Rather than contempt, Labour strategists today regard the Lib Dems with magisterial indifference. Their party’s average poll lead stands at 21 points: they have no need of the hung parliament calculations that tortured Ed Miliband in 2015.
When Nadine Dorries first vowed to trigger a by-election in Mid Bedfordshire last year, Morgan McSweeney, Labour’s campaign director, was urged by some inside the party to give the Lib Dems a clear run against the Conservatives. McSweeney rejected such demands and Labour was rewarded with a majority of 1,192 as the Lib Dems trailed in third.
That victory set an important precedent: Labour will not defer to the Lib Dems merely because they start as the apparent favourites. But the 2024 election will rarely pit the two parties against each other. Of the Lib Dems’ top 30 target seats, only three are Labour-held – Sheffield Hallam, Cambridge and Kensington – while 23 are Tory-held.
Yet this is precisely why Labour and the Lib Dems’ fates are, to some degree, intertwined. The Tories’ unexpected 2015 majority was enabled by the “black widow strategy”: after mating with their coalition partners, they killed them. David Cameron’s Conservatives won no fewer than 27 Lib Dem seats, most notably in the party’s traditional south-west fiefdom.
The reversal of most of these gains – along with a Labour recovery in the “Red Wall” and Scotland – is critical to a Conservative defeat. Should the Lib Dems’ recovery stall, there will only be one big winner: the Tories.
The polls may suggest that Labour has no need to rely on Davey’s party in any sense but polls, as McSweeney regularly reminds the shadow cabinet, can shift with remarkable speed. Peter Mandelson – who loomed over Keir Starmer from the peers’ gallery at last week’s Prime Minister's Questions – has warned that Labour’s “artificial” poll lead will “contract” and that the party could face a hung parliament.
Neither party is planning for such a scenario. The Lib Dems are still scarred by their last experiment with coalition government and Labour is in landslide territory. But should the polls shift, the Tory-Lib Dem battlegrounds will become more pivotal. Preserving the Blue Wall is crucial to the Conservatives’ future electoral prospects.
But there is a deeper reason why Labour should take no joy from Lib Dem malaise. The two parties, though proudly independent, have a strikingly similar critique of the Tories: they have mismanaged the economy and degraded public services. This broadly progressive narrative helped condemn the Tories to three consecutive defeats from 1997-2005.
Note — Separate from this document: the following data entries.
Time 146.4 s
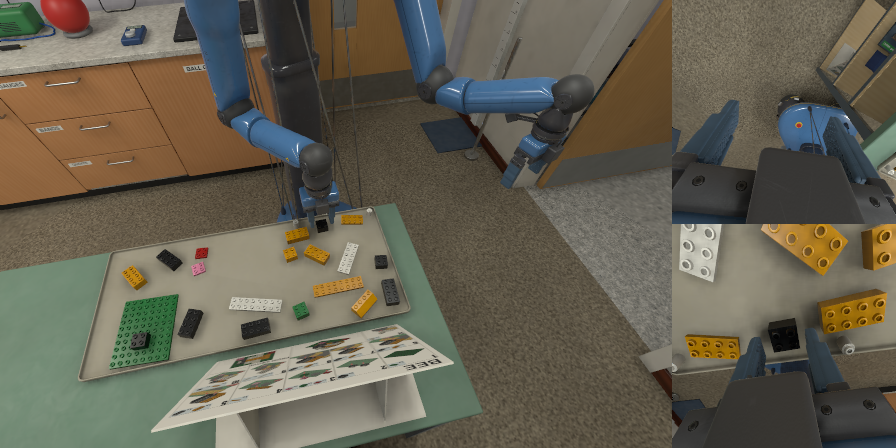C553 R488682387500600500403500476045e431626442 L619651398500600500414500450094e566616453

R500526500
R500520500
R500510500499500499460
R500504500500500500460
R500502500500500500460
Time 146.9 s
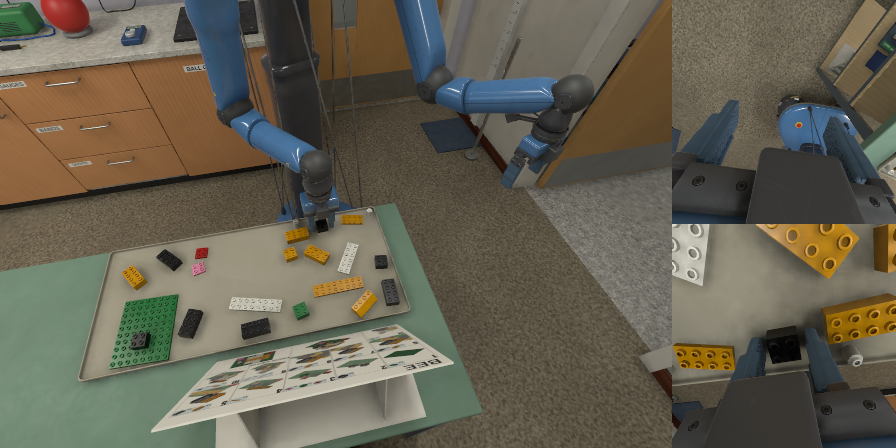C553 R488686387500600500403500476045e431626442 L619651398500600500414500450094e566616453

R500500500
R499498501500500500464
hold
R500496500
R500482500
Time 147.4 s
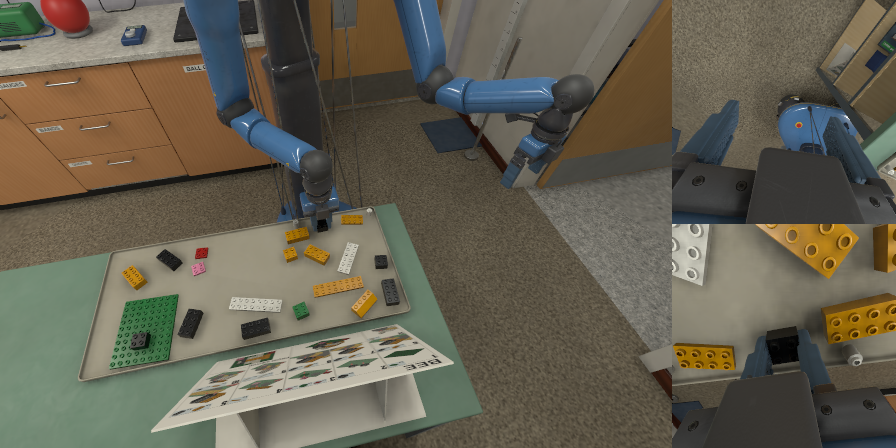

Yet when the script is ripped up – as it was in 2015 – both parties are left disoriented. It was the twin forces of English and Scottish nationalism that helped condemn Miliband to defeat as Tory austerity and the “cost-of-living crisis” fell down the agenda.
Today, the joker in the electoral pack is Reform UK. The right-populist party last month moved ahead of the Lib Dems in average polling for the first time. As Nigel Farage’s spectre torments the Tories, his new franchise enjoys ever-greater media attention.
Reform is, above all, a problem for Rishi Sunak: 25 per cent of 2019 Tory voters are now backing the party. But its presence could yet complicate matters for Labour and the Lib Dems. It shifts the terms of debate to the right and heightens the risk that all three parties are dismissed as “the Westminster establishment”, united in blame for the Post Office scandal and much else. “They toxify the well completely, Farage is a toxic character,” a senior Labour aide lamented of Reform.
For all the past enmity between them, Labour and the Lib Dems have a shared interest in an election defined by one thing: the defeat of the Conservatives. Their mission now is to avoid the theme changing.